Gerardo era un hombre peculiar, tenía el carisma de un zapato y la ambición de un caracol. Pero lo que le faltaba en magnetismo personal lo compensaba con una inquebrantable devoción a su mejor amiga, Ernesta. Ella era una costilla de ternera. Sí, Ernesta. Porque, ¿quién no le pone nombre a su costilla favorita?
Todo comenzó cuando Gerardo tenía diez años. En ese momento encontró su primer amor, una costilla olvidada en una barbacoa familiar. La forma perfecta del hueso, la manera en que el sol se reflejaba en el trocito de carne que aún colgaba… Aquello era amor a primera vista. Desde entonces, no iba a ningún lado sin ella.
Mientras los demás niños llevaban balones al parque, Gerardo llevaba su costilla. Y mientras ellos jugaban al escondite, él le contaba a Ernesta sus sueños de futuro.
—Un día, viajaremos juntos al Caribe, Ernesta —le decía desde lo alto del tobogán.
Los otros niños se reían, claro, pero Gerardo siempre les respondía lo mismo.
—Vosotros no lo entendéis. Esto es amor verdadero.
Los años pasaron, y la relación de Gerardo y Ernesta floreció como una historia sacada de un poema barato. Compró un pequeño cojín donde Ernesta podía descansar por las noches, y en las cenas familiares siempre le reservaba un lugar de honor en la mesa, justo al lado del pan. Pero su amor alcanzó su punto culminante cuando, a los dieciocho años, Gerardo se arrodilló ante Ernesta y, con lágrimas en los ojos, le preguntó si quería casarse con él. La respuesta de Ernesta fue un silencioso pero rotundo “sí”.
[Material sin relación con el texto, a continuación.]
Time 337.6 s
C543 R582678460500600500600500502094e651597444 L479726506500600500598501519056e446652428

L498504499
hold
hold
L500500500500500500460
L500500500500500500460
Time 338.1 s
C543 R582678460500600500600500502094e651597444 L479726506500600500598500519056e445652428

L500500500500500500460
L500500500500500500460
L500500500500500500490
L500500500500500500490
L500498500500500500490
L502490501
Todo iba sobre ruedas. Habían fijado la boda para cinco meses después, y la pareja era la envidia de todo el vecindario.
—Es la relación más bonita que he visto jamás —comentaba la señora Puri, la vecina de al lado, mientras espiaba por su ventana. —Aunque… un poco rara —añadía mientras mordía un pepinillo.
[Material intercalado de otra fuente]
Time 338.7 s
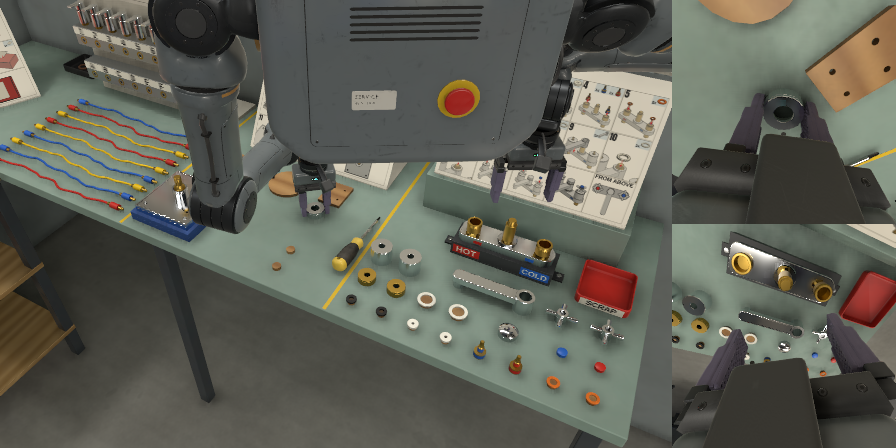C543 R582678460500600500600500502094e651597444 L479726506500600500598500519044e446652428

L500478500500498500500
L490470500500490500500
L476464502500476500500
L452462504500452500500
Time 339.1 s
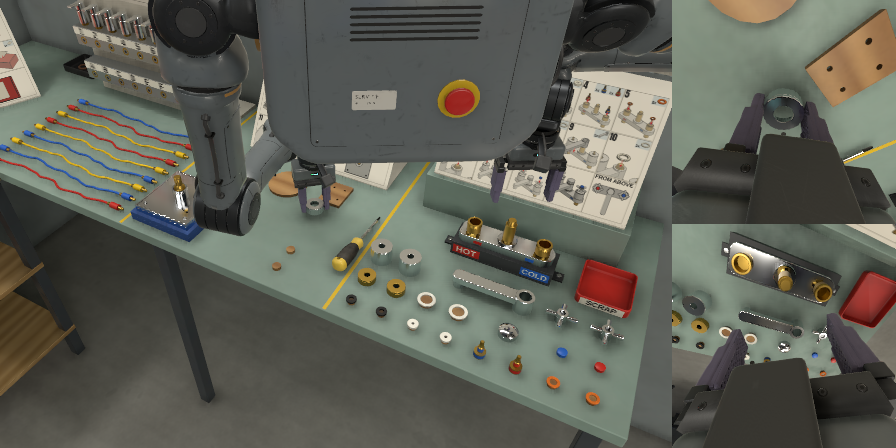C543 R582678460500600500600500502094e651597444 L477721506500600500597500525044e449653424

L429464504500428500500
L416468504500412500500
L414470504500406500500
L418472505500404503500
Ernesta y Gerardo paseaban juntos en coche, disfrutaban de picnics en el césped, e incluso se acariciaban furtivamente a escondidas de la madre de Gerardo. Porque si algo tenía Ernesta era un aire travieso que la hacía irresistible.
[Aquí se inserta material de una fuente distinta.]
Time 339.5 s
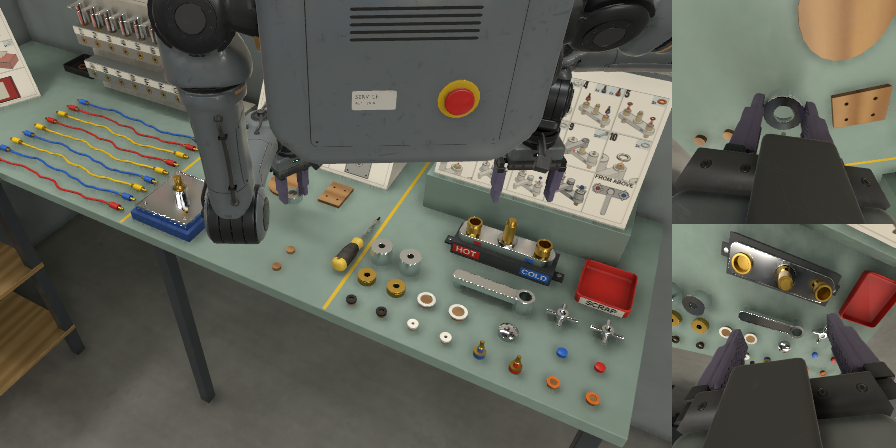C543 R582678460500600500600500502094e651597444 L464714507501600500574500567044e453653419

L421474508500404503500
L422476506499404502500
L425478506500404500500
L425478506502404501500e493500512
Pero como en toda buena historia, la tragedia siempre está al acecho. Un día de verano, a pocas semanas de la boda, ocurrió algo terrible. Ernesta cayó por las escaleras, desde el primer piso hasta el comedor, con un golpe seco que dejó a Gerardo paralizado. La escena era desgarradora, tenia su único hueso roto, y había astillas por todos lados. La llevaron de inmediato al doctor Oliva, el mayor especialista en traumatología alimentaria de la región. Fue ahí donde la verdad salió a la luz.
—Señor Romero —dijo el doctor con tono serio—, tengo que decirle algo… su Ernesta no es una costilla de ternera.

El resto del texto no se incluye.